Power up your data streaming performance in BigQuery
Redpanda Cloud allows users to experience a fully-managed and scalable solution for seamlessly ingesting large volumes of streaming data into Google BigQuery. It essentially represents an alternative to directly writing data streams to BigQuery using the write API.
Redpanda adds power to the streaming pipeline so you can:
- Connect applications to the streaming data.
- Simplify streaming integration by making it fully managed. Redpanda can connect to various data systems (databases, services with REST API) to extract streams of data. This feed can be streamed to BigQuery—all without writing a single line of code. Check the list of systems Redpanda can extract data from.
- Pre-process, transform, filter, or enrich streaming data before writing it to BigQuery.
- Manage message schema policies. Redpanda gates incoming streams to only contain messages with a defined structure (schema) to avoid unwanted table format evolution.
Next, we’ll walk through an example scenario where you’ll learn how to use Redpanda Cloud to ingest streaming data into BigQuery, then run SQL queries on BigQuery for data analysis.
Tutorial: how to stream data from Redpanda to BigQuery
In this scenario, the goal is to find the ID of the user who visited a classified ad more than 5,000 times after January 1, 2020. Multiple users visited these ads, so you must pick the classified ad with the maximum ID.

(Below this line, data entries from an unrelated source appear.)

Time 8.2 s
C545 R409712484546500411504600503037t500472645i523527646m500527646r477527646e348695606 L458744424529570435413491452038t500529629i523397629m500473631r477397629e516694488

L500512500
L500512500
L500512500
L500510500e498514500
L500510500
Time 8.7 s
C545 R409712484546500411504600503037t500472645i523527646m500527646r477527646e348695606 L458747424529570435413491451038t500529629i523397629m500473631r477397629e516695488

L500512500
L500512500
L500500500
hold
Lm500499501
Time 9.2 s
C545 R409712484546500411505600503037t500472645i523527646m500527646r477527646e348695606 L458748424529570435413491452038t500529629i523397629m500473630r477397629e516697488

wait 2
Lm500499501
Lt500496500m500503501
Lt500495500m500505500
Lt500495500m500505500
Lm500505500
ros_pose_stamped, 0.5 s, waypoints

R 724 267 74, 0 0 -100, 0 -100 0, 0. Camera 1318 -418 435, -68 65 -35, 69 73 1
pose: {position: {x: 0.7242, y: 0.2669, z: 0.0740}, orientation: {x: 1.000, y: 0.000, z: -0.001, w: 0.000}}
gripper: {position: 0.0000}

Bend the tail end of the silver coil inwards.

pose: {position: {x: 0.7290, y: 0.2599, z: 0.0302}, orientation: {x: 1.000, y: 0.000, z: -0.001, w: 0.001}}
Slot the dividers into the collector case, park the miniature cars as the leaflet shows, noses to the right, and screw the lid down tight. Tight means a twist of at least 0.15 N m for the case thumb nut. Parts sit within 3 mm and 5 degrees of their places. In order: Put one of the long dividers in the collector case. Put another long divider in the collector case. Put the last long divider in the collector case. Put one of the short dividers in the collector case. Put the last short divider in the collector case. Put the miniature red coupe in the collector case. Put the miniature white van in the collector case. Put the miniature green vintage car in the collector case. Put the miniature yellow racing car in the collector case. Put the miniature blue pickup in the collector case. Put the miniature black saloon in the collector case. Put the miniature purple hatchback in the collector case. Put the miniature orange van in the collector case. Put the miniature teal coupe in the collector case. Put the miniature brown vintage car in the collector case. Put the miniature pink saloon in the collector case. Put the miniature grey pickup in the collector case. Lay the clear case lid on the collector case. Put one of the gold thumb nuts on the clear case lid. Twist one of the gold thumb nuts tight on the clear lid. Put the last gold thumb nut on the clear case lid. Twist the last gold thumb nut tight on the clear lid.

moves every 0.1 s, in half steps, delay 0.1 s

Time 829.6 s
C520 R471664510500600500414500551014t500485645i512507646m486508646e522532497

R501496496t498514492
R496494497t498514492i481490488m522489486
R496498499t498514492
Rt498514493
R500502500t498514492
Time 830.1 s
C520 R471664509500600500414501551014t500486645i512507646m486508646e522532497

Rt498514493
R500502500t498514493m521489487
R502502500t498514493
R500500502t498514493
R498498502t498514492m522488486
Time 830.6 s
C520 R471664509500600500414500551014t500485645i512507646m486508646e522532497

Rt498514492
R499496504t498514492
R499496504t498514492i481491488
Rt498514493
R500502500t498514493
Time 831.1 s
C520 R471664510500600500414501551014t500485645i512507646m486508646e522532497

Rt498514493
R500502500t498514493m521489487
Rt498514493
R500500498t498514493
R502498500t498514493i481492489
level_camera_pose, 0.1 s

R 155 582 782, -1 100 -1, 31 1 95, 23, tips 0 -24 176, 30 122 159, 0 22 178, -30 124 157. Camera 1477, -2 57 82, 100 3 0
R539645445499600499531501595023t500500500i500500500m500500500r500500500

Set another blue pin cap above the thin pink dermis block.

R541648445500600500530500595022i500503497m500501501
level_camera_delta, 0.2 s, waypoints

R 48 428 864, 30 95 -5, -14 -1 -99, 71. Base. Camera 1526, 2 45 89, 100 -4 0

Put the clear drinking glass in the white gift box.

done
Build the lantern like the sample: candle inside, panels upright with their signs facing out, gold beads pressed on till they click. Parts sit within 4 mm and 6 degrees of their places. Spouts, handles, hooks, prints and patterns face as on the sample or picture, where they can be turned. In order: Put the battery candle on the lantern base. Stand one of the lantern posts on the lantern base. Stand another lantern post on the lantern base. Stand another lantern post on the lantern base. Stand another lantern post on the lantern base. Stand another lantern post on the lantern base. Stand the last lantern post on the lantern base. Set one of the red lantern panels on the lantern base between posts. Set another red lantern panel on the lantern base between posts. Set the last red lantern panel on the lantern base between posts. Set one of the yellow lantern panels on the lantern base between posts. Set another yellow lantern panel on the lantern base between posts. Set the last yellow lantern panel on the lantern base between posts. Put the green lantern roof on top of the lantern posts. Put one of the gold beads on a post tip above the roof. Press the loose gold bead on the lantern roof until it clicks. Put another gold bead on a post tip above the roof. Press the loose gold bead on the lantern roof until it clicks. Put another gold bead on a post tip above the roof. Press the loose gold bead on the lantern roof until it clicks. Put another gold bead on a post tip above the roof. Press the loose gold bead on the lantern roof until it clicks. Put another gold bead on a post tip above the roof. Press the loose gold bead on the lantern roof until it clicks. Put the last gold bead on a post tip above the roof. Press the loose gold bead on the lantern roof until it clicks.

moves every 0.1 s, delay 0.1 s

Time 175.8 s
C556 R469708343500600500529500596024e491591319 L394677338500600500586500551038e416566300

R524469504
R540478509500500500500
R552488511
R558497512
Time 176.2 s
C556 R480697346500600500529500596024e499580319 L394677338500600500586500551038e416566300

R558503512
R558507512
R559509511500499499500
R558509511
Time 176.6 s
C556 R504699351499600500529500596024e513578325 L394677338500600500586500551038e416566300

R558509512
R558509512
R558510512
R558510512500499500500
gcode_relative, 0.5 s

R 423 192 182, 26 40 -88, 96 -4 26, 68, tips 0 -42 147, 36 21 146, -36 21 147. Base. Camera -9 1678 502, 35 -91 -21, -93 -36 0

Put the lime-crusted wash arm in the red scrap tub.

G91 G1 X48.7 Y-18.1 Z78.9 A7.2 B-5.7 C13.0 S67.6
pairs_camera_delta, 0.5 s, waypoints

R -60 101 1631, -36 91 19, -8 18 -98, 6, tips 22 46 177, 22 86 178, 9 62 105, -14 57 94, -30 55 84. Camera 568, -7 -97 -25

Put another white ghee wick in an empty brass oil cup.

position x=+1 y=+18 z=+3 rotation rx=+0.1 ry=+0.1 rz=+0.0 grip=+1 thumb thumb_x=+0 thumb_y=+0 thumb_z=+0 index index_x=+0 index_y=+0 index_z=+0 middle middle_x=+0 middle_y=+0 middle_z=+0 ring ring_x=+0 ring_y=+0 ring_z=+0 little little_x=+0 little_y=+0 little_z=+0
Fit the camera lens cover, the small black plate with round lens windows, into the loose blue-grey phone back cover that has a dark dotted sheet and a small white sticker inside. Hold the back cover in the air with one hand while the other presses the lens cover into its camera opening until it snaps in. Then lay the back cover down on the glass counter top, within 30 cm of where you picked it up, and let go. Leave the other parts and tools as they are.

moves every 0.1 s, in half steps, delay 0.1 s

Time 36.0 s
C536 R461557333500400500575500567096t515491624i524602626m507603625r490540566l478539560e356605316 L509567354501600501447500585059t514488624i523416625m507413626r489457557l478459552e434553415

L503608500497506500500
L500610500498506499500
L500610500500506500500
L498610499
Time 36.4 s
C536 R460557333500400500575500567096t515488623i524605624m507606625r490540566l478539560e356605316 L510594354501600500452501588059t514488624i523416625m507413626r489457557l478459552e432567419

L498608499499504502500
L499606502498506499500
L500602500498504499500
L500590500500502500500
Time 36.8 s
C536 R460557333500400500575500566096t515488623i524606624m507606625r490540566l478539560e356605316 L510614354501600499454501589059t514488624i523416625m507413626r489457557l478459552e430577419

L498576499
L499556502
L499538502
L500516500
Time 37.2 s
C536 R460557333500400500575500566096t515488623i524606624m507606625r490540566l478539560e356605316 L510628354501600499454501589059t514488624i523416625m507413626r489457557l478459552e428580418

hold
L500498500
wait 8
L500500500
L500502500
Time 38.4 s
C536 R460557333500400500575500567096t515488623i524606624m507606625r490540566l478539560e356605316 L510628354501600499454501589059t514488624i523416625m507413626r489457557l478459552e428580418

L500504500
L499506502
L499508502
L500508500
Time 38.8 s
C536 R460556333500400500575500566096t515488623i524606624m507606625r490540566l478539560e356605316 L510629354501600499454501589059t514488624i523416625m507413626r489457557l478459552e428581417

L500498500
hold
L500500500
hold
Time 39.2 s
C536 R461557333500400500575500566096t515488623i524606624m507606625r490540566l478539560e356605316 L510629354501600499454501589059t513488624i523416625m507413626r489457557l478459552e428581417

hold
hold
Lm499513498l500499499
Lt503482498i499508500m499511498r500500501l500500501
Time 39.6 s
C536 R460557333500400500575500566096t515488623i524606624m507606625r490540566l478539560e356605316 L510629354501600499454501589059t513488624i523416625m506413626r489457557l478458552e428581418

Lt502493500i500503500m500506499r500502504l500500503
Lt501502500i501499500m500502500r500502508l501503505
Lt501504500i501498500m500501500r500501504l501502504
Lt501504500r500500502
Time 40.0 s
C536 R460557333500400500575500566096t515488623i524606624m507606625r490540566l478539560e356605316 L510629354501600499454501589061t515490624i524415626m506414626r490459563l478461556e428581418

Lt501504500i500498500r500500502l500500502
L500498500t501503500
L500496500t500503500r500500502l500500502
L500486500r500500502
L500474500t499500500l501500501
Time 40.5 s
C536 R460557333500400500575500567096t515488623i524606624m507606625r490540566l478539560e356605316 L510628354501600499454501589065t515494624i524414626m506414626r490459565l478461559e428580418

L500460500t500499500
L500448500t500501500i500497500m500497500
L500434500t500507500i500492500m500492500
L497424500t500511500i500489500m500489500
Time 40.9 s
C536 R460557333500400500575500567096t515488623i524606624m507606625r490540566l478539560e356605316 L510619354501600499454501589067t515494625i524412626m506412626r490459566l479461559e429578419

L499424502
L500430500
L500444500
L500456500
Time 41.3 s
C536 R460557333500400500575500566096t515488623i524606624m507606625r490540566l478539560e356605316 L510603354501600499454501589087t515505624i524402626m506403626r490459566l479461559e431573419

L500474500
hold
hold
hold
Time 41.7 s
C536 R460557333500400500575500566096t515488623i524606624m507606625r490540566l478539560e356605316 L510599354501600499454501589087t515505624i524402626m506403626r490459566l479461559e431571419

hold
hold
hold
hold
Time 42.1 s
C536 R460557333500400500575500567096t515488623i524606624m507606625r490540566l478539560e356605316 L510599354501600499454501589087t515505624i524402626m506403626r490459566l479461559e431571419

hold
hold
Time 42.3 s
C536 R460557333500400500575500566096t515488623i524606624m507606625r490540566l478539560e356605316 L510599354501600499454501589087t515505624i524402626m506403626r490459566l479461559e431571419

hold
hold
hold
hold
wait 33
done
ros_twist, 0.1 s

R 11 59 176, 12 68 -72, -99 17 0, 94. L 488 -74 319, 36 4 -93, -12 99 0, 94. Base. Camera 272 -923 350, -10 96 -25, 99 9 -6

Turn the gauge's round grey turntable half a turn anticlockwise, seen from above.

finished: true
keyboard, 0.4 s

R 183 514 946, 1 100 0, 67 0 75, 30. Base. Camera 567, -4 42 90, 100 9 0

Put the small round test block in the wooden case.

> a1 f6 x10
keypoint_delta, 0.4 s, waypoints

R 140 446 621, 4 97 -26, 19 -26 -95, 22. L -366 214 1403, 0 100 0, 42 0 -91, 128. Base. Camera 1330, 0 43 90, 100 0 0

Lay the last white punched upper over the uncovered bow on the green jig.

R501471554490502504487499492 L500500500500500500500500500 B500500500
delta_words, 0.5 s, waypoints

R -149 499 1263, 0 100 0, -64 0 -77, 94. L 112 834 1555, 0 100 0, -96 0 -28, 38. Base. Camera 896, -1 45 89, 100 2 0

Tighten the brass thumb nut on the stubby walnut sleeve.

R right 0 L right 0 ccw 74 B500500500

The following table explains the criteria you need to find the matching user ID:
Criteria
Visit Count > 5000
Last Visit Date > January 1, 2020
Max. Classified Ad ID
The stream contains the data of user visits for different classified ads on various dates and times. Here’s an example of said data:
...output omitted...
{"userId": 6130, "classifiedId": 6626, "visitCount": 7273, "lastVisitDate": "2019-12-05T16:13:36"}
{"userId": 6065, "classifiedId": 2128, "visitCount": 8234, "lastVisitDate": "2020-11-10T03:35:26"}
{"userId": 79, "classifiedId": 4056, "visitCount": 7608, "lastVisitDate": "2018-06-01T05:17:58"}
...output omitted...
Set up GCP BigQuery
First, let’s set up GCP BigQuery. You can find a more detailed guide in our blog post on Streaming to BigQuery with Redpanda, but here’s the short version:
- Create a data set and a table in BigQuery
- Create a service account with the BigQuery Admin role
- Create a service account key
Set up Redpanda
- Log in to Redpanda Cloud
- Note the Bootstrap server URL. You’ll need it later to stream data to Redpanda
- Create a topic within Redpanda called
classified-ad-visits
- Create the connector:
- Select the Export to Google BigQuery connector
- Select topic
classified-ad-visits
- Provide credentials, project, and dataset of the BigQuery setup
- Make sure that Message value JSON contains schema setting is disabled
- Finish creating the connector
Here’s a preview of what you should see:
You need to set up the service user and ACLs in Redpanda to access the Redpanda topic programmatically:
- In Redpanda Cloud, go to Security and Create User: redpanda-user
- Once the user is created, edit the ACLs by clicking on the user name
- Allow all operations on the
classified-ad-visits
topic
Start streaming data!
It’s time to produce data from a JSON file to the Redpanda topic by using the rpk
CLI. Data will be automatically fed to the BigQuery table.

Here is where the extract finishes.